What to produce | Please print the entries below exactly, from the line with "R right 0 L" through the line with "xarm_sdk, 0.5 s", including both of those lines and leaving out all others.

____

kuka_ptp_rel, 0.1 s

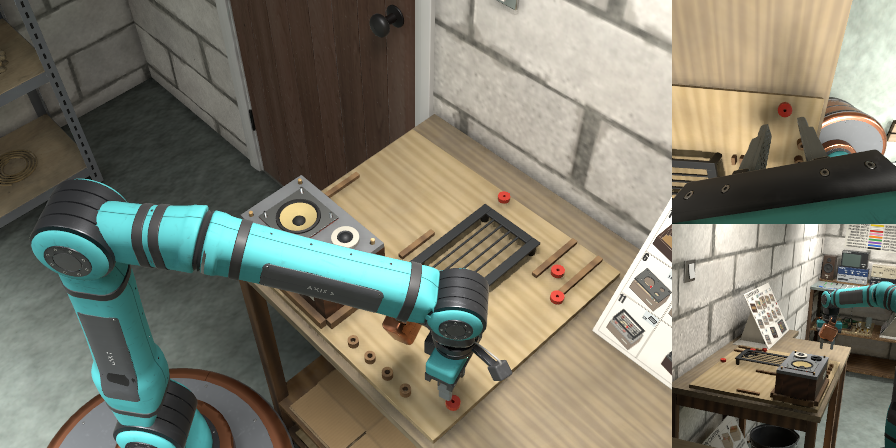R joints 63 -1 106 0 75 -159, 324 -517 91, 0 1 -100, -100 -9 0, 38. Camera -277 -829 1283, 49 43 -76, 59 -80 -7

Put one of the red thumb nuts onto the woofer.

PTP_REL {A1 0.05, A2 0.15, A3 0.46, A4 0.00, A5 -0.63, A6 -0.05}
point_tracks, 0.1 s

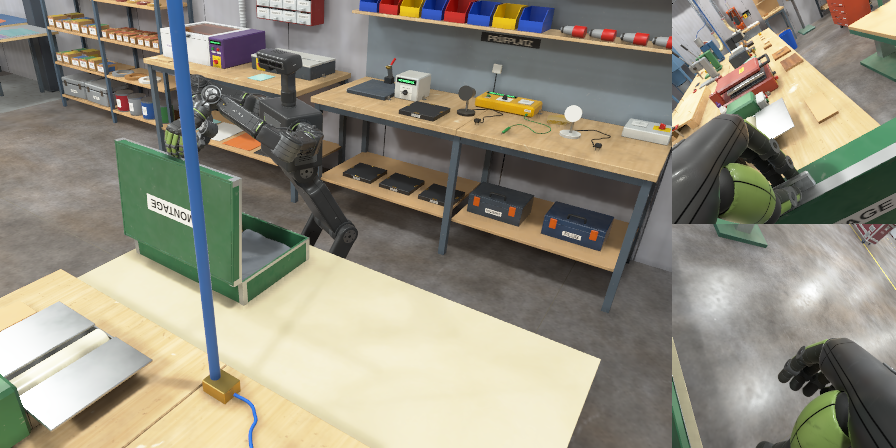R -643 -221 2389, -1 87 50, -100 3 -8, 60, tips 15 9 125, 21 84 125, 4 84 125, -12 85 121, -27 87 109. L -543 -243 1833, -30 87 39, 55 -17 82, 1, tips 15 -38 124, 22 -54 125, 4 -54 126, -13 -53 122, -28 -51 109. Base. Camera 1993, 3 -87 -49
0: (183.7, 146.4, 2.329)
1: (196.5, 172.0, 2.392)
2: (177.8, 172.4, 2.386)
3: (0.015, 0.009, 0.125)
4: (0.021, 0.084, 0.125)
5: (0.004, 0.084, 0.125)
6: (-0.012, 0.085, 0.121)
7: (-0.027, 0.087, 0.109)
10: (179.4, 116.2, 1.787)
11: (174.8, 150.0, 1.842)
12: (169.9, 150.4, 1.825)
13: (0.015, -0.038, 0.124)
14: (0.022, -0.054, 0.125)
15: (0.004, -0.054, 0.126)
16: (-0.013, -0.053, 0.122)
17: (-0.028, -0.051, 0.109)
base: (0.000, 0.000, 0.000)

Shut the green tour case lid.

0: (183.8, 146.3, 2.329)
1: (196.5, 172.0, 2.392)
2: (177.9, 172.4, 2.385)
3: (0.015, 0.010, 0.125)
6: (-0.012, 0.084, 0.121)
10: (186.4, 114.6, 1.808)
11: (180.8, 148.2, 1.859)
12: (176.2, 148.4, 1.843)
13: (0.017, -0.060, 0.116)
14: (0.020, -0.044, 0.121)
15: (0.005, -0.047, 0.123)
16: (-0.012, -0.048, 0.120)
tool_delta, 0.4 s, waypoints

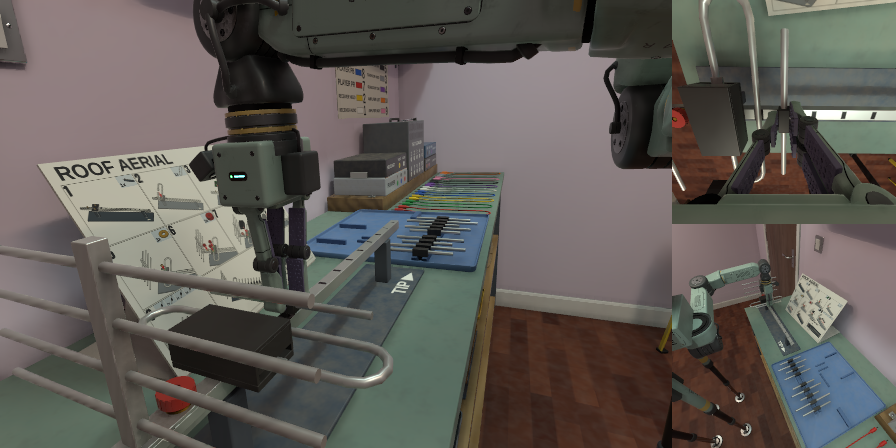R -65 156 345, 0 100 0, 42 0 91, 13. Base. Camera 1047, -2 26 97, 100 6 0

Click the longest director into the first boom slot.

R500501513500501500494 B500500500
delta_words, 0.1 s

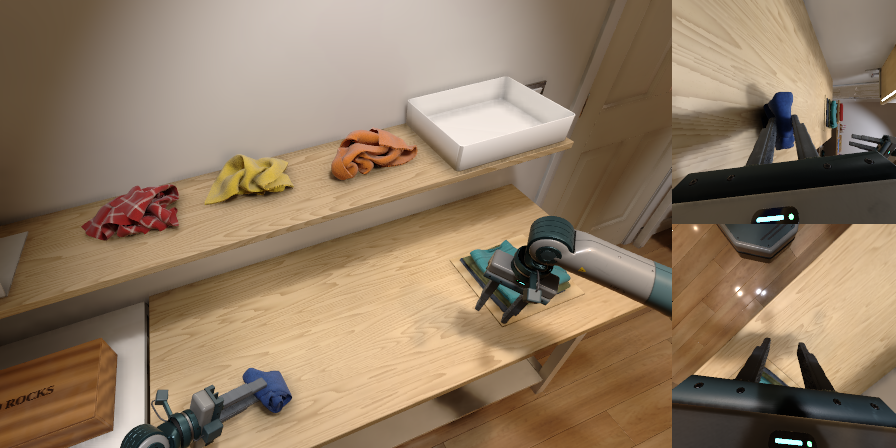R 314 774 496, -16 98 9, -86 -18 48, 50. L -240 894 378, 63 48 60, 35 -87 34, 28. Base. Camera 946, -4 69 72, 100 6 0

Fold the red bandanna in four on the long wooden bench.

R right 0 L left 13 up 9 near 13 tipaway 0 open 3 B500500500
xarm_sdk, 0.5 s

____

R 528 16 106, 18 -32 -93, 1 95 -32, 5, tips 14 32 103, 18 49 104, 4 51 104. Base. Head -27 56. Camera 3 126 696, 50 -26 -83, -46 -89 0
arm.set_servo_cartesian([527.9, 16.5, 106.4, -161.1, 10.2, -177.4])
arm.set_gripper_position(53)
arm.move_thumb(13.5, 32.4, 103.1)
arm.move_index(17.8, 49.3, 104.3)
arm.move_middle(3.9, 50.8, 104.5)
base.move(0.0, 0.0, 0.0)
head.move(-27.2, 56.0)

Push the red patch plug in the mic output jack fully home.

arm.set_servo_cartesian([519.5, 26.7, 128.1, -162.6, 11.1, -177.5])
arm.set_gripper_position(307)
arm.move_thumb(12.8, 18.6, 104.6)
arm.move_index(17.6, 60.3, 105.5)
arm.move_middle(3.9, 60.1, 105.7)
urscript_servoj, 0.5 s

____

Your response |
R right 0 L left 13 up 9 near 13 tipaway 0 open 3 B500500500
xarm_sdk, 0.5 s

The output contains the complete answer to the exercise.